Au mieux, il pourrait en résulter un geste symbolique semblable aux "bantoustans" de l'Afrique du Sud de l'apartheid - des enclaves limitées et fragmentées servant les intérêts d'une élite palestinienne choisie tout en laissant la population plus large marginalisée.

Le gendre de Trump, Jared Kushner, un ancien conseiller du président qui a obtenu un investissement de 2 milliards de dollars de la part d'un fonds dirigé par le prince héritier saoudien, avait déjà lancé l'idée choquante de la valeur de la propriété du front de mer de Gaza.

Au début de l'année, Kushner a proposé de déplacer les Palestiniens hors de Gaza pour faire place au développement israélien, affirmant que cela permettrait à Israël de "finir le travail".

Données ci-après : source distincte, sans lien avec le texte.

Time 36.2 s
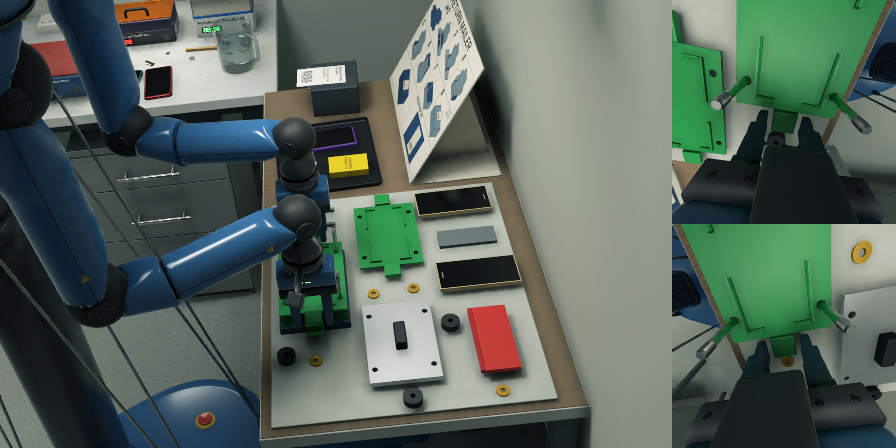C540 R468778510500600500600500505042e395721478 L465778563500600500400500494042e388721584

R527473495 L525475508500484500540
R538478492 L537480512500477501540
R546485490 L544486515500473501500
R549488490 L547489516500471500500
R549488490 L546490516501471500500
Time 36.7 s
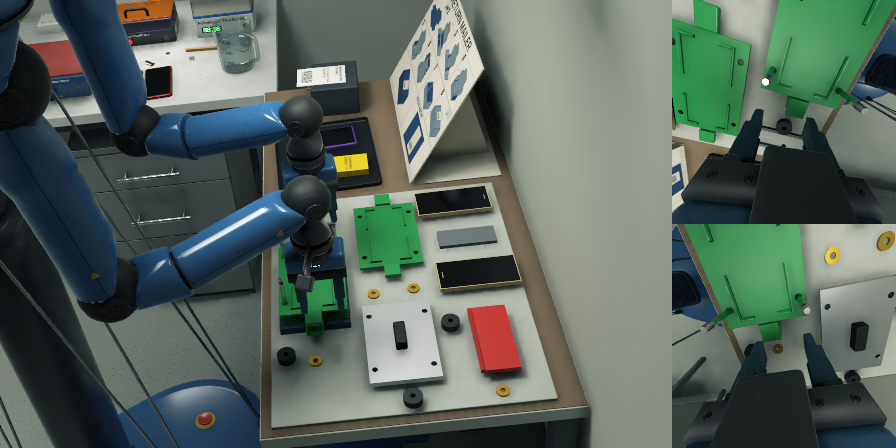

Il n'est pas certain qu'il ait jamais envisagé le retour des Palestiniens sur leurs terres, puisque Kushner a proposé de manière incohérente de les déplacer dans le désert du Néguev ou en Égypte. Ces idées soulignent à quel point le cercle rapproché de Trump considère les vies et les droits des Palestiniens comme jetables dans la poursuite d'un réalignement régional.

Qu'en est-il de l'Iran ?

Il y a un autre pays sur lequel les États-Unis pourraient jeter leur dévolu.

Joe Biden a déjà engagé les États-Unis dans deux guerres par procuration coûteuses aux côtés de l'Ukraine et d'Israël, avec des milliards de dollars d'aide militaire et d'autres formes d'assistance.

La probabilité que Trump s'engage dans une guerre avec l'Iran est encore plus grande qu'auparavant, compte tenu de sa disposition et des personnes dont il s'est entouré. Comme Israël, les États-Unis estiment que l'Iran est affaibli et mûr pour un changement de régime. Cette perception ne fait qu'augmenter le risque d'erreur de calcul.

Une photo fournie par le ministère iranien de la Défense le 6 décembre 2024 montre le lanceur de satellite iranien Simorgh (Phoenix) à deux étages lancé depuis une plateforme au port spatial Imam Khomeini dans la ville de Semnan (AFP).

L'Iran, parfaitement conscient de sa position précaire, pourrait envisager d'accélérer sa progression vers la capacité nucléaire comme moyen de dissuasion.

Sous prétexte de contrecarrer les ambitions nucléaires de l'Iran, les États-Unis de Trump, encouragés par des personnalités telles que Netanyahu, Huckabee et Hegseth, pourraient bien envisager une action militaire en Iran.

Le retour de Trump à la Maison Blanche pourrait marquer un chapitre périlleux de l'histoire mondiale, lourd de conséquences dévastatrices pour le Moyen-Orient et le monde.

L'auteur, Ebrahim Moosa, est professeur de la famille Mirza pour la pensée islamique et les sociétés musulmanes à la Keough School of Global Affairs de l'université de Notre Dame, dans l'Indiana, aux États-Unis.

Clause de non-responsabilité : les opinions exprimées par l'auteur ne reflètent pas nécessairement les opinions, les points de vue et les politiques éditoriales de TRT Afrika.